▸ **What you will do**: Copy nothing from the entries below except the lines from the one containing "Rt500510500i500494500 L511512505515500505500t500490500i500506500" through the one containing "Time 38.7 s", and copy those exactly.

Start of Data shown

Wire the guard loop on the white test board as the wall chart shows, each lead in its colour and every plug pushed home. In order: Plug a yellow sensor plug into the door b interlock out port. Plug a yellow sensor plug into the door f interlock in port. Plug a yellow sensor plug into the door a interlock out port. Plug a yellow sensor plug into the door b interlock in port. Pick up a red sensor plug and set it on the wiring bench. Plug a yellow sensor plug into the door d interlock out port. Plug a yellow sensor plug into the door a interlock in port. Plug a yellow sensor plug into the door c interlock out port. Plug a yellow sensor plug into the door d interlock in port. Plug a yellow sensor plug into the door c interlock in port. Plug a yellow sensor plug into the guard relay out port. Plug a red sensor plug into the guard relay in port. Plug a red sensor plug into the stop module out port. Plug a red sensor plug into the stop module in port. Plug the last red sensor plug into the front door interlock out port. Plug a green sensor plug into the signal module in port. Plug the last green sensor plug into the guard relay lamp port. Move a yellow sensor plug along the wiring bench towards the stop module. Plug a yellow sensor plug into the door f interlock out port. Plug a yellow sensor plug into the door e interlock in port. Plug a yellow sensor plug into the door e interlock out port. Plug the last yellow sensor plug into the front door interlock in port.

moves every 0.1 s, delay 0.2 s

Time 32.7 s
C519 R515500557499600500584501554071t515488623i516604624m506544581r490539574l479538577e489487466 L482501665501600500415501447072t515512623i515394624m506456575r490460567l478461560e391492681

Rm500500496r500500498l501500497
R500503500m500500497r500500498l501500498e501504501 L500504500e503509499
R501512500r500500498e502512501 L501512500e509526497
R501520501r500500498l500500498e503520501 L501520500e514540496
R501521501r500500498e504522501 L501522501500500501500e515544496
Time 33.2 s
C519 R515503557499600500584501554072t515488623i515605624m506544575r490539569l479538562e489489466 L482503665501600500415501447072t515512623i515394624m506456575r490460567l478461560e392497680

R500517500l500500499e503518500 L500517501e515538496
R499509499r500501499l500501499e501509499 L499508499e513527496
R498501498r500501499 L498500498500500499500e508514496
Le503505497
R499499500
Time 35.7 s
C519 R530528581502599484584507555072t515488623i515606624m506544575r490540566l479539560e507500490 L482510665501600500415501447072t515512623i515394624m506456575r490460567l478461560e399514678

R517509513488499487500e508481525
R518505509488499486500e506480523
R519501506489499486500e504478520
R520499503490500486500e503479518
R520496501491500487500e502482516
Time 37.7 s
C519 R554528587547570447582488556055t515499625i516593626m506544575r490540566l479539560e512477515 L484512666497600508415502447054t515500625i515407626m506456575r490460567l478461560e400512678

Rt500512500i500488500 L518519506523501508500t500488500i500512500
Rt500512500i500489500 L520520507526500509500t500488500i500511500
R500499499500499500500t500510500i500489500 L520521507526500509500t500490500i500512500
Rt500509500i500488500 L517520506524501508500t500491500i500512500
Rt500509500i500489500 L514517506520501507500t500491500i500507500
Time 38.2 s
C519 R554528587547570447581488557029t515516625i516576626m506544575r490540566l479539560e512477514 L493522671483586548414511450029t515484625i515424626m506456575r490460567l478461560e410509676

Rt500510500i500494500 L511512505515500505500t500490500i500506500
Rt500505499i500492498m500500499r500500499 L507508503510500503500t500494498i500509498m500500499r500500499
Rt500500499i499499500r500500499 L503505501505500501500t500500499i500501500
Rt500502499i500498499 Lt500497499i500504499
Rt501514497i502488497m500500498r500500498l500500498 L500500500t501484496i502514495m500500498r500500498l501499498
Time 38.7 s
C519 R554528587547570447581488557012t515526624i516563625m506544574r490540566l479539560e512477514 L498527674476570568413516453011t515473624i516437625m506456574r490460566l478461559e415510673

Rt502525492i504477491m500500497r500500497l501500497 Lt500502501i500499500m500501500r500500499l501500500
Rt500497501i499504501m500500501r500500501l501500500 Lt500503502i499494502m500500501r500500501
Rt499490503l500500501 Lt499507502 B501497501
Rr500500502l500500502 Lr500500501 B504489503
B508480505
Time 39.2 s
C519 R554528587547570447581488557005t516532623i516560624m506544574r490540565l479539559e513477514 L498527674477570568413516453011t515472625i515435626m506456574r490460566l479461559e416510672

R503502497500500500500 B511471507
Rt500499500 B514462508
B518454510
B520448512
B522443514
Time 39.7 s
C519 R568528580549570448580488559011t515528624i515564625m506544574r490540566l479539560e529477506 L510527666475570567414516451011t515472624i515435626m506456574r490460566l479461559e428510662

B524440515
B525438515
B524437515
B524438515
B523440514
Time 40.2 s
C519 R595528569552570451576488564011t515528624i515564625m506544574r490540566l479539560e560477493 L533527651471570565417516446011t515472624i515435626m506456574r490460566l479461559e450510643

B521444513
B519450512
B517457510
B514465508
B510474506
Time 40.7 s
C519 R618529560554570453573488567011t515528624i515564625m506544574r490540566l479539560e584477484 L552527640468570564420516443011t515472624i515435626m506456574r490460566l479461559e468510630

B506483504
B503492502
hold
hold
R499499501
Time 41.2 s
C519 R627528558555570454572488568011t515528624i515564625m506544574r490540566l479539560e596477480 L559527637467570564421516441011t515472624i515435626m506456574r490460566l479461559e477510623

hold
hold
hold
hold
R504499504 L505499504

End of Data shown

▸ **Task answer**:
Rt500510500i500494500 L511512505515500505500t500490500i500506500
Rt500505499i500492498m500500499r500500499 L507508503510500503500t500494498i500509498m500500499r500500499
Rt500500499i499499500r500500499 L503505501505500501500t500500499i500501500
Rt500502499i500498499 Lt500497499i500504499
Rt501514497i502488497m500500498r500500498l500500498 L500500500t501484496i502514495m500500498r500500498l501499498
Time 38.7 s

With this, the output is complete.